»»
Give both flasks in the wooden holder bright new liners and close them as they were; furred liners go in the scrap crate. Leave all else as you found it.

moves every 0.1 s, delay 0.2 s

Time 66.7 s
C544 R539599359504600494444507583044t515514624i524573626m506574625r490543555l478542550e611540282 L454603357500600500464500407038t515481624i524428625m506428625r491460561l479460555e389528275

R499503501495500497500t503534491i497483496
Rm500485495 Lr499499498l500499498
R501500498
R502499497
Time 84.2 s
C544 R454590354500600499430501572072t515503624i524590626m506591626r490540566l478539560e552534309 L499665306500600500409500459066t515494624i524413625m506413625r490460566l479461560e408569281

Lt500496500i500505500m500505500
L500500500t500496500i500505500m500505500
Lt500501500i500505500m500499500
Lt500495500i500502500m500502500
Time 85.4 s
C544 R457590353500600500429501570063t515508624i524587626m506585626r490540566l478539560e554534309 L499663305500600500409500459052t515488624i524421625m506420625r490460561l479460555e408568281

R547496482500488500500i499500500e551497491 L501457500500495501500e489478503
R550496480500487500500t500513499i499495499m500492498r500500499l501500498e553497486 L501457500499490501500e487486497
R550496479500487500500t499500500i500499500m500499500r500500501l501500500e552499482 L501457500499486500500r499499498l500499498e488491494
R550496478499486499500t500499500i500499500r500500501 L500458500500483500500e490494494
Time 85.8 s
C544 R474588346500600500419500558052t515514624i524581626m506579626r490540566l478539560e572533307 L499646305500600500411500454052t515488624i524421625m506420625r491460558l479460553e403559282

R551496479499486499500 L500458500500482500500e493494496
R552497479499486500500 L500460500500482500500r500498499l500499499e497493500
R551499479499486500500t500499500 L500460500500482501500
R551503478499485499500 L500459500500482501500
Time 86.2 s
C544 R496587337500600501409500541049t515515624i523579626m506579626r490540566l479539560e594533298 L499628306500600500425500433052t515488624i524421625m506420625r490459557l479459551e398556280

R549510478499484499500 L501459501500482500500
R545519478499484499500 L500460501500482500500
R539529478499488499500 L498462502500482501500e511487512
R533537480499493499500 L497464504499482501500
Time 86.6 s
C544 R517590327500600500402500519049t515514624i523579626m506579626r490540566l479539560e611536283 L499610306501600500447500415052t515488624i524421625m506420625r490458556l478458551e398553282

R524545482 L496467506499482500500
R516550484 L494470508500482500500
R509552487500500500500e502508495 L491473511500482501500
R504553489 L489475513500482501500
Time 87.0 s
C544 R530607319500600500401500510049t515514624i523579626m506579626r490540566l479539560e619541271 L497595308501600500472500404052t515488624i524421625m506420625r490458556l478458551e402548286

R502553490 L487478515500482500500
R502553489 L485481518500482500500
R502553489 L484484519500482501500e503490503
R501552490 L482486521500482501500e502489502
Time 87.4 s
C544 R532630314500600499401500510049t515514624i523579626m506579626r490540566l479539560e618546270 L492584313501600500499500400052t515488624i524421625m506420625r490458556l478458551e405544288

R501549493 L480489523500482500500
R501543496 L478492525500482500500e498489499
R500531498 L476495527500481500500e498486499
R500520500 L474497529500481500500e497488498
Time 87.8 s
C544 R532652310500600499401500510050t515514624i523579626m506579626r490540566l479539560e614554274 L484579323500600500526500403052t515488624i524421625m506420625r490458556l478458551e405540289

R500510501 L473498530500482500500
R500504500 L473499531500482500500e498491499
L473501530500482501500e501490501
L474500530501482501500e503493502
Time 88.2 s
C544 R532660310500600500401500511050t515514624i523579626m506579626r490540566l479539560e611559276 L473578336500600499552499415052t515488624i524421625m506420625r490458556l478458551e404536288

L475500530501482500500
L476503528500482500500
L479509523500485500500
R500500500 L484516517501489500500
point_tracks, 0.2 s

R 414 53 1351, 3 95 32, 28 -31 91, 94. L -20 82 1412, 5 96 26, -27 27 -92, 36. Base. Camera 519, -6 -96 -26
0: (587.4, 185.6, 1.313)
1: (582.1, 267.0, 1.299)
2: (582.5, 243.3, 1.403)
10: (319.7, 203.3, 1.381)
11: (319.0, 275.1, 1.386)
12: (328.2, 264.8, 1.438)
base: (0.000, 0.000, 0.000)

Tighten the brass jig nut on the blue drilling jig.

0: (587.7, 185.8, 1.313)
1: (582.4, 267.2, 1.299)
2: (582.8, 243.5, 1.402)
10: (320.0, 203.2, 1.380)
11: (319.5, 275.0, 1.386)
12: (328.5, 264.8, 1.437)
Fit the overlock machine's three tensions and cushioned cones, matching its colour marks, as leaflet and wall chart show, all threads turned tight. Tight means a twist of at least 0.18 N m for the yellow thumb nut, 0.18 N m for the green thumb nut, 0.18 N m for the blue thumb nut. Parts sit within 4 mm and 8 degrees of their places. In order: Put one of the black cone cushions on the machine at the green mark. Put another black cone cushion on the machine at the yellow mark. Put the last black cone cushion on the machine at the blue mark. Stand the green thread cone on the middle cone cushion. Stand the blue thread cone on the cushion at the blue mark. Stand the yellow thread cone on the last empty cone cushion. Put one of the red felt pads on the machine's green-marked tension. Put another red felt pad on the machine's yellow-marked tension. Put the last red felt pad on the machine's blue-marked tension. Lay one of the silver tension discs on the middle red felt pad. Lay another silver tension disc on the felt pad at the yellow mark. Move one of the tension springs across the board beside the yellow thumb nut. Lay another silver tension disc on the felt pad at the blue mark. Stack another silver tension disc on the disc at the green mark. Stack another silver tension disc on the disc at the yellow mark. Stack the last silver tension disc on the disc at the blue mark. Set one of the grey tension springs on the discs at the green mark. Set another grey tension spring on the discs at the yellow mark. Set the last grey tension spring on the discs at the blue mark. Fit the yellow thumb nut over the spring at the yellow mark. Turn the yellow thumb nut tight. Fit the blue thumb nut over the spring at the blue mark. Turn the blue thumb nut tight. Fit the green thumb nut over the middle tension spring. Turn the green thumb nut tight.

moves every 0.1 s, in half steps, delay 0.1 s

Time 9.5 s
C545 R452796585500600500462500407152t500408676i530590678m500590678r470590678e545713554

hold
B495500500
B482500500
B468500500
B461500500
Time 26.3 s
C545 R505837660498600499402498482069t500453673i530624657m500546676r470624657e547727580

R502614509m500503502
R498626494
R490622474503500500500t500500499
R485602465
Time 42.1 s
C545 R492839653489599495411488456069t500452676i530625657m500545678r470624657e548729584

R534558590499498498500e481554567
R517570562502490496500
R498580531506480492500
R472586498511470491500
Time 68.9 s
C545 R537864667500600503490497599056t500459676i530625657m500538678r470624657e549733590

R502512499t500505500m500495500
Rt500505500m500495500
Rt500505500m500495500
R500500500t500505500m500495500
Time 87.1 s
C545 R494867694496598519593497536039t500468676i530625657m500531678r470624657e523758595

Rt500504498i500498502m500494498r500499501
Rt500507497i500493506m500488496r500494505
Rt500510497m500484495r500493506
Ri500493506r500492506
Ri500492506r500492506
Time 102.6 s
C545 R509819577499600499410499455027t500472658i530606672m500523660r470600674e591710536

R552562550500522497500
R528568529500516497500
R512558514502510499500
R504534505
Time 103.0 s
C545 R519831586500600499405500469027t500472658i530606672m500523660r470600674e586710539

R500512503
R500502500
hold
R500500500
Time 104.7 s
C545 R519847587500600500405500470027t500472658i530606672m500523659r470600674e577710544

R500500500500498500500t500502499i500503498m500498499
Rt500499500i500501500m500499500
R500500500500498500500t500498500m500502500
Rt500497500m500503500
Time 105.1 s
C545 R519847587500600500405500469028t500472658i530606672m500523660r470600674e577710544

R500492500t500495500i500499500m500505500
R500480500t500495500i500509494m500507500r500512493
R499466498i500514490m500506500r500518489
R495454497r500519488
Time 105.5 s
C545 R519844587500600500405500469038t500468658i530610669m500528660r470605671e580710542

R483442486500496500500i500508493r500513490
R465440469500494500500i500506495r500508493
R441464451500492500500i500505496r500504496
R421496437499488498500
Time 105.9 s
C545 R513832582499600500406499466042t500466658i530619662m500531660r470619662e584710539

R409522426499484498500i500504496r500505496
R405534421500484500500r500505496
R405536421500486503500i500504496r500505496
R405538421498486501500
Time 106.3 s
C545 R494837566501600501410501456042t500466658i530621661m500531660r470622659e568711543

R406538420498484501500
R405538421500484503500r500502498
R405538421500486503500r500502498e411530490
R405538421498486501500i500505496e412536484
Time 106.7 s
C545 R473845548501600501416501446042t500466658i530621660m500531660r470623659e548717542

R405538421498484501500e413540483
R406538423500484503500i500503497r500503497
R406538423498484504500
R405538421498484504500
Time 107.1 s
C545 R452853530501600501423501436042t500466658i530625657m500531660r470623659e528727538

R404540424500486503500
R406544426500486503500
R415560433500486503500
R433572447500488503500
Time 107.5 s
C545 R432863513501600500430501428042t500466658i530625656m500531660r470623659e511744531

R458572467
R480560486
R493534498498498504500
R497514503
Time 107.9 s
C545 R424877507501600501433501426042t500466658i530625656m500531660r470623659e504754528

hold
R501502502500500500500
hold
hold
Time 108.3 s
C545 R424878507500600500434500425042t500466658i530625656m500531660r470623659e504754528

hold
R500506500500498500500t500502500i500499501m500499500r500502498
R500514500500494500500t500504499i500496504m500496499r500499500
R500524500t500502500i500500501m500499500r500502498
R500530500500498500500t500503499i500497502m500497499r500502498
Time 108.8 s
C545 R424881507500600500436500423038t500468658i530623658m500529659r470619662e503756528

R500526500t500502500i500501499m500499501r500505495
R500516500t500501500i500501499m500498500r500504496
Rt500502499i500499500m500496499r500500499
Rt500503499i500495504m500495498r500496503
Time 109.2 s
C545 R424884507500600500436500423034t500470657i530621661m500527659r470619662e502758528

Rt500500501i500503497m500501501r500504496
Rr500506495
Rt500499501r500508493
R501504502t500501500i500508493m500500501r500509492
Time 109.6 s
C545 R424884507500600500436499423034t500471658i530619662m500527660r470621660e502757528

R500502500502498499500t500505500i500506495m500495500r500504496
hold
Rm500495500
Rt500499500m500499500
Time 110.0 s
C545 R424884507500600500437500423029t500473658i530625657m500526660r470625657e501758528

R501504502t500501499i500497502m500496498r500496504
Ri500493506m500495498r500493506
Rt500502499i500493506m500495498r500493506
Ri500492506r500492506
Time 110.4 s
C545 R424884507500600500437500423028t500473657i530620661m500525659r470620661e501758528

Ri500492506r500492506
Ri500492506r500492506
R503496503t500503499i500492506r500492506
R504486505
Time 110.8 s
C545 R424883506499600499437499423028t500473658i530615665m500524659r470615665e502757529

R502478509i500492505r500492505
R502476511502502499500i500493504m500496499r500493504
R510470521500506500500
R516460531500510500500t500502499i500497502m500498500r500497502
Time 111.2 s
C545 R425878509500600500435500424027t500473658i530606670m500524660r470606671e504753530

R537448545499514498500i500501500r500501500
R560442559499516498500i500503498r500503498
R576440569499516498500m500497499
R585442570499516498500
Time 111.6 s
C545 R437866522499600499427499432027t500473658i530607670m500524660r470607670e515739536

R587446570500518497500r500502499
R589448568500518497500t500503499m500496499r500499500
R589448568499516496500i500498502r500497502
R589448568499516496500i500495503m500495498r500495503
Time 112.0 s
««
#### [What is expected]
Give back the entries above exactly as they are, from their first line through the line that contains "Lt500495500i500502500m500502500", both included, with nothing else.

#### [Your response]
Give both flasks in the wooden holder bright new liners and close them as they were; furred liners go in the scrap crate. Leave all else as you found it.

moves every 0.1 s, delay 0.2 s

Time 66.7 s
C544 R539599359504600494444507583044t515514624i524573626m506574625r490543555l478542550e611540282 L454603357500600500464500407038t515481624i524428625m506428625r491460561l479460555e389528275

R499503501495500497500t503534491i497483496
Rm500485495 Lr499499498l500499498
R501500498
R502499497
Time 84.2 s
C544 R454590354500600499430501572072t515503624i524590626m506591626r490540566l478539560e552534309 L499665306500600500409500459066t515494624i524413625m506413625r490460566l479461560e408569281

Lt500496500i500505500m500505500
L500500500t500496500i500505500m500505500
Lt500501500i500505500m500499500
Lt500495500i500502500m500502500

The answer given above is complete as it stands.